Questioning the travel industry status quo, one blog post at a time

Of course it’s hard to believe that we even have to Ask the Question as to whether or not the major PSS’ will allow their customers to innovate. After all, it is a “customer is always right” relationship whereby the airlines purchase a technology suite from their PSS provider, and then the technology is delivered with no strings attached. Done. Dusted. Right?

Not exactly; because in the airline industry, the “customer is always right” relationship (when the airline is the customer) is not the norm. In fact, airlines are contractually forbidden from seeking out some of the innovative new solutions available in the market today, based on the agreements they have in place with their PSS/GDS. So, when we ask whether an airline’s PSS will allow airline controlled offers, the shocking answer may very well be “No!

Hypothetically speaking, let’s say an airline shifts its strategic direction or finds itself wanting to create, control, and deliver its offer across all channels (a.k.a.: be the “single source of truth”). The airline decides to adopt third party technologies– let’s call them offer engines – that can integrate with and work alongside its PSS. Is this technologically possible today? Absolutely! Is it contractually allowed? The logical answer is: “well, sure, of course it is.”

But things are not as obvious in our world, as we recently found out from information exposed to all of us during the USAir vs. Sabre jury trial where the jury determined that certain contract provisions found in most GDS/airline distribution agreements were anti-competitive. These provisions, generally grouped together in contracts and labeled as “full content provisions,” include a full-content provision, a content-parity provision, a surcharge prohibition provision, and a direct-connect prohibition provision. Similar provisions are in the very fine print of more than a few airline-PSS contracts.

Provisions such as these undermine an airline’s ability to offer customer choices through things like dynamic bundling and pricing, content differentiation, sales channel optimization, direct connect content delivery, etc. – essentially tying the hands of the airline when it comes to adopting innovative airline distribution.

So the next question is: “How many of those contract provisions have found their way into the airline’s PSS contract?” You may think the answer is “none,” but we suggest airlines check their contracts closely as words may be different, but the intent could very well be the same.
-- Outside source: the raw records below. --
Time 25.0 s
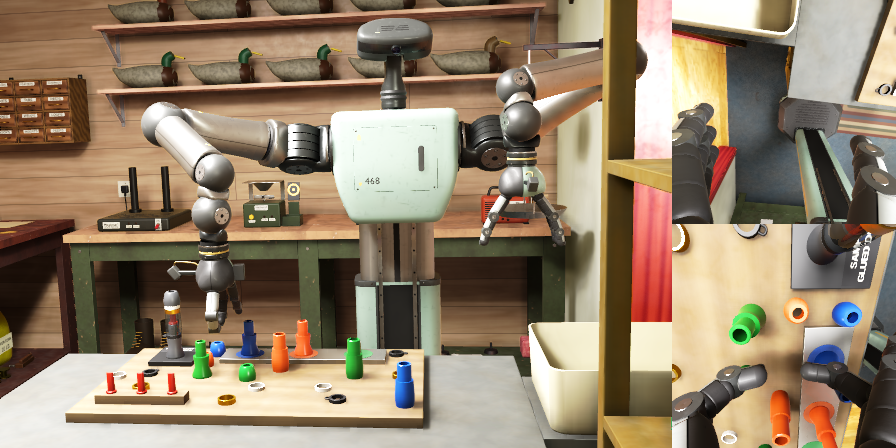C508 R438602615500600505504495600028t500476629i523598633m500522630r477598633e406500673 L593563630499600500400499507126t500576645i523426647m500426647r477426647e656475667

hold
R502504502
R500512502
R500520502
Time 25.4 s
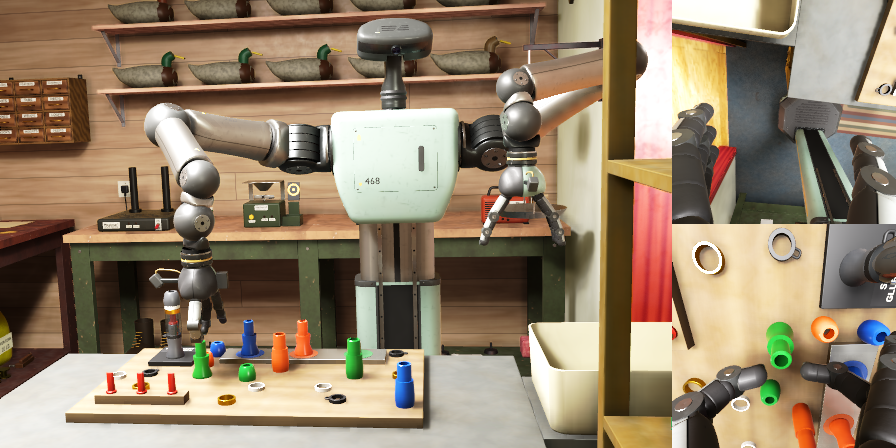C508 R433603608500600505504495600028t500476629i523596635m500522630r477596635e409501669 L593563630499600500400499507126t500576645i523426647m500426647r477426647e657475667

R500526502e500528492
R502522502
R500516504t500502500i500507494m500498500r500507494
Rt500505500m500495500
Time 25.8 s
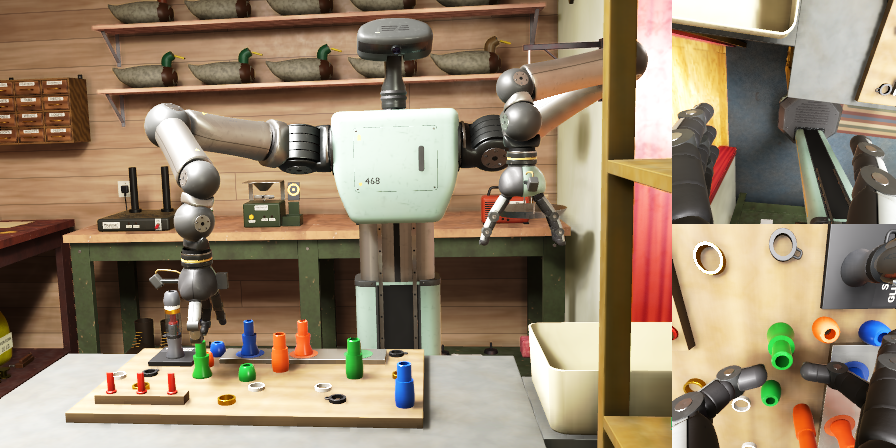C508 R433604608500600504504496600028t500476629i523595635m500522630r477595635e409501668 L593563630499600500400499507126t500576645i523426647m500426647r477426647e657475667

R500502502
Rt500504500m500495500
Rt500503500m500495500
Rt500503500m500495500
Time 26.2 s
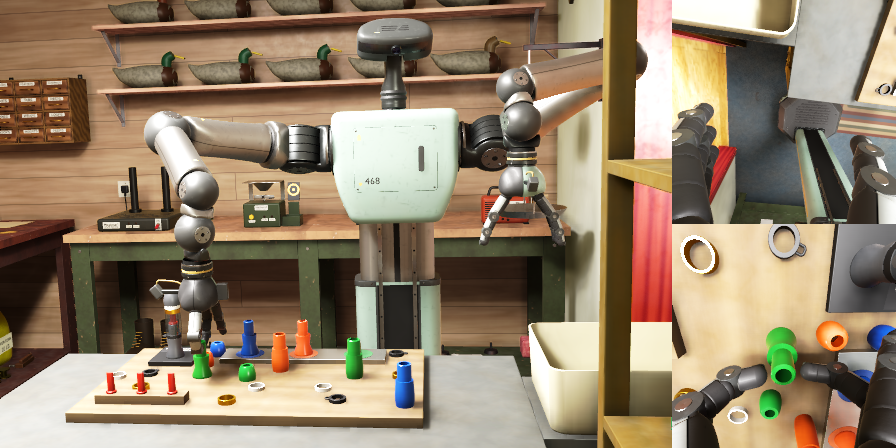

And the next question: “Can the airline, through its existing PSS agreement, decide to deploy its own offer engines (Shopping/pricing, Merchandising, Dynamic Availability, Optimal Schedule Building) and have these engines integrate with its PSS?” Again, we suggest that airlines dig well beyond the simple “Yes” or “No” answer they may get.

They should also ask about cost reductions as the airline may end up handling many services itself rather than relying on the PSS. The airline should also ask about its ability to maintain an acceptable PSS service level when deploying its own engines. And lastly, the airline should ask about the costs associated with deploying its own applications connected to the PSS.

It’s really important that airlines Ask The Questions now before spending precious time developing an offer and distribution strategy, only to find out later the PSS won’t allow it. “Are you wearing handcuffs that will prevent you from being competitive in the coming years?” There’s the real question!

  • Roland Heller

    Every PSS nowadays comes with an API which airlines can use for their web and mobile portals (B2B, B2C) and for other 3rd party to connect to. I doubt that any PSS provider would limit distribution coz that’s how PSS providers get paid.

    • Thanks for your response, Roland. While we hope you are right, our experience is that both the PSS and GDS agreements with airlines often contain limitations and restrictions on what an airline can do when it comes to using an API, content delivery, content differentiation, and utilization of third party software, including choosing 3rd party pricing/merchandising engines. Let’s see if we can get Sabre, Amadeus, HPE, and others to comment and set us straight!